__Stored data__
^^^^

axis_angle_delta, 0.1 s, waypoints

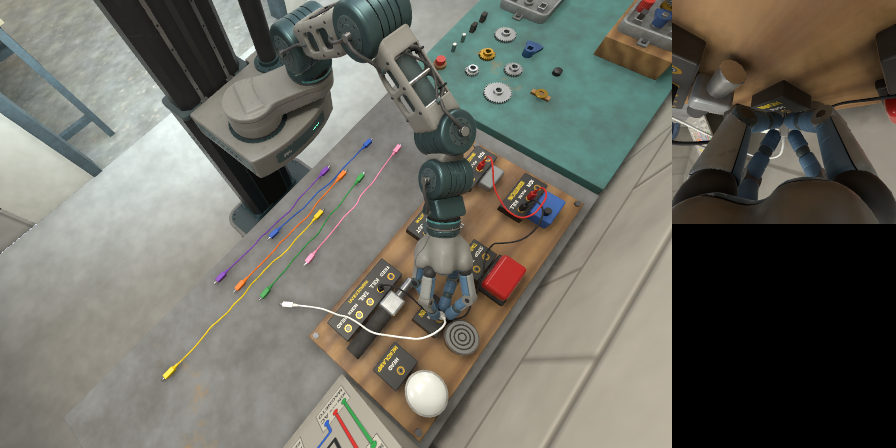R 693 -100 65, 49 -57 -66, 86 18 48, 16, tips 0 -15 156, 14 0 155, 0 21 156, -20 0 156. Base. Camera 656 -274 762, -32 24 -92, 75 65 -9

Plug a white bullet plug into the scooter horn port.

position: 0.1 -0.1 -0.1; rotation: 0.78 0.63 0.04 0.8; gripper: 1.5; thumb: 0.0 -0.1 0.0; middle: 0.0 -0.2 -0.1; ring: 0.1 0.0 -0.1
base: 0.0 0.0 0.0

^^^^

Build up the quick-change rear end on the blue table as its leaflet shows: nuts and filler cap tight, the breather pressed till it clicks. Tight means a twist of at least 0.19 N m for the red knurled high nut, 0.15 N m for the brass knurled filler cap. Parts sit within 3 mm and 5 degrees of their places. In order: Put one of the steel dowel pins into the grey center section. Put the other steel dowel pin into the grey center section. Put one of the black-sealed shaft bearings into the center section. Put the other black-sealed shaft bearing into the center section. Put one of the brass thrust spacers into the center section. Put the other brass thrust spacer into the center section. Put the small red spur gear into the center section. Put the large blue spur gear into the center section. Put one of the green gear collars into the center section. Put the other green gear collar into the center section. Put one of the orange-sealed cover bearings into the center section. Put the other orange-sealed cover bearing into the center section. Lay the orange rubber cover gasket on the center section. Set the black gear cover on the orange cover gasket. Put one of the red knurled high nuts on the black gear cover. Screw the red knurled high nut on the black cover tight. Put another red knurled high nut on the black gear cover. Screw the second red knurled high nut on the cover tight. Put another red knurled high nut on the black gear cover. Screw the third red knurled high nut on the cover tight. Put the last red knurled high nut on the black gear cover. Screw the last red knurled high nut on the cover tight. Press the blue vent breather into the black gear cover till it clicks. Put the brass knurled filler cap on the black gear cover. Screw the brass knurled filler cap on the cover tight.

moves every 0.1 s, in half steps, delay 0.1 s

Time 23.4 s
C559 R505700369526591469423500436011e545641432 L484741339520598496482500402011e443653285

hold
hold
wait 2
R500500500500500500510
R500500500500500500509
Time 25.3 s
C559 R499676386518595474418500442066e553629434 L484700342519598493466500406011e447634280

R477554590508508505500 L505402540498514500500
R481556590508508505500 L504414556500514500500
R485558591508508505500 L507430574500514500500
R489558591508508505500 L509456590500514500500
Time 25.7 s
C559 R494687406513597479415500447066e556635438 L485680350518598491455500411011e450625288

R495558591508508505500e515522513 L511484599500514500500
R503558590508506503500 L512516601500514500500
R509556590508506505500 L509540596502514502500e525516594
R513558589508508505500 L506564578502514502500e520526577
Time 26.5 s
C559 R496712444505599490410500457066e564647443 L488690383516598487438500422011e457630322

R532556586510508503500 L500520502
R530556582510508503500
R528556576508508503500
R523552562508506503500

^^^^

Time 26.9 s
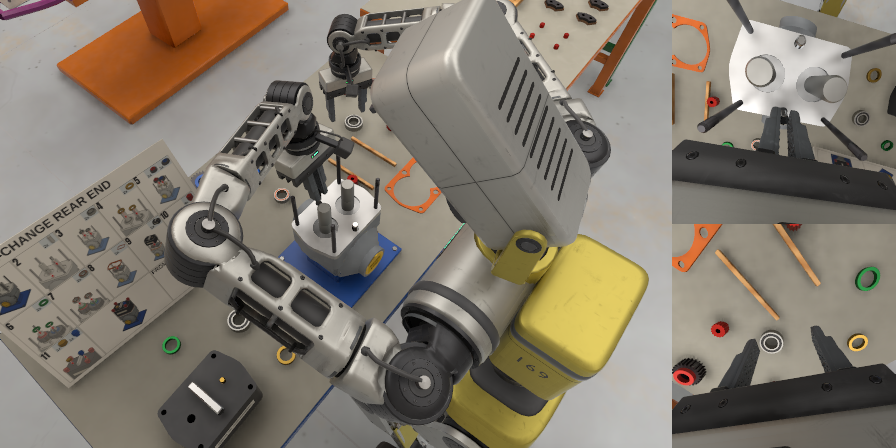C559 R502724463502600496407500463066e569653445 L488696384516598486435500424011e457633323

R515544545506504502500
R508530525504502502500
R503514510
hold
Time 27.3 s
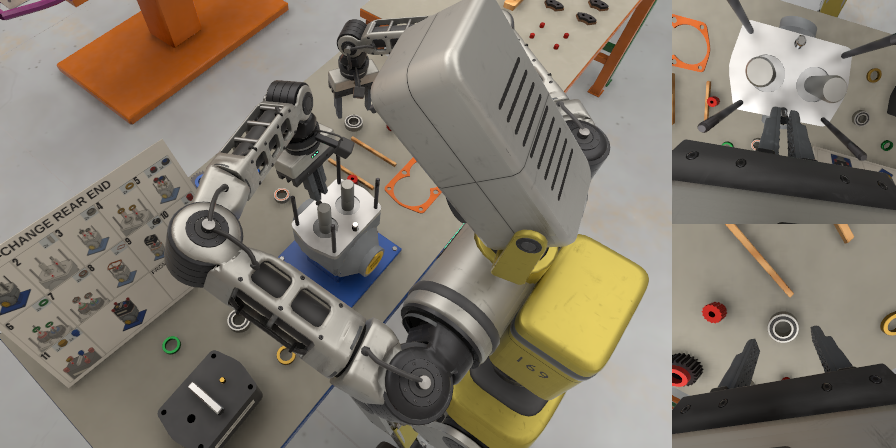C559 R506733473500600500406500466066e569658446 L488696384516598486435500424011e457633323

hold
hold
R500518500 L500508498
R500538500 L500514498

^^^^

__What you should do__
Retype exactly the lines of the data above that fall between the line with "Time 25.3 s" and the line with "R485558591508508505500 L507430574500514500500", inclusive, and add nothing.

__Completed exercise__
Time 25.3 s
C559 R499676386518595474418500442066e553629434 L484700342519598493466500406011e447634280

R477554590508508505500 L505402540498514500500
R481556590508508505500 L504414556500514500500
R485558591508508505500 L507430574500514500500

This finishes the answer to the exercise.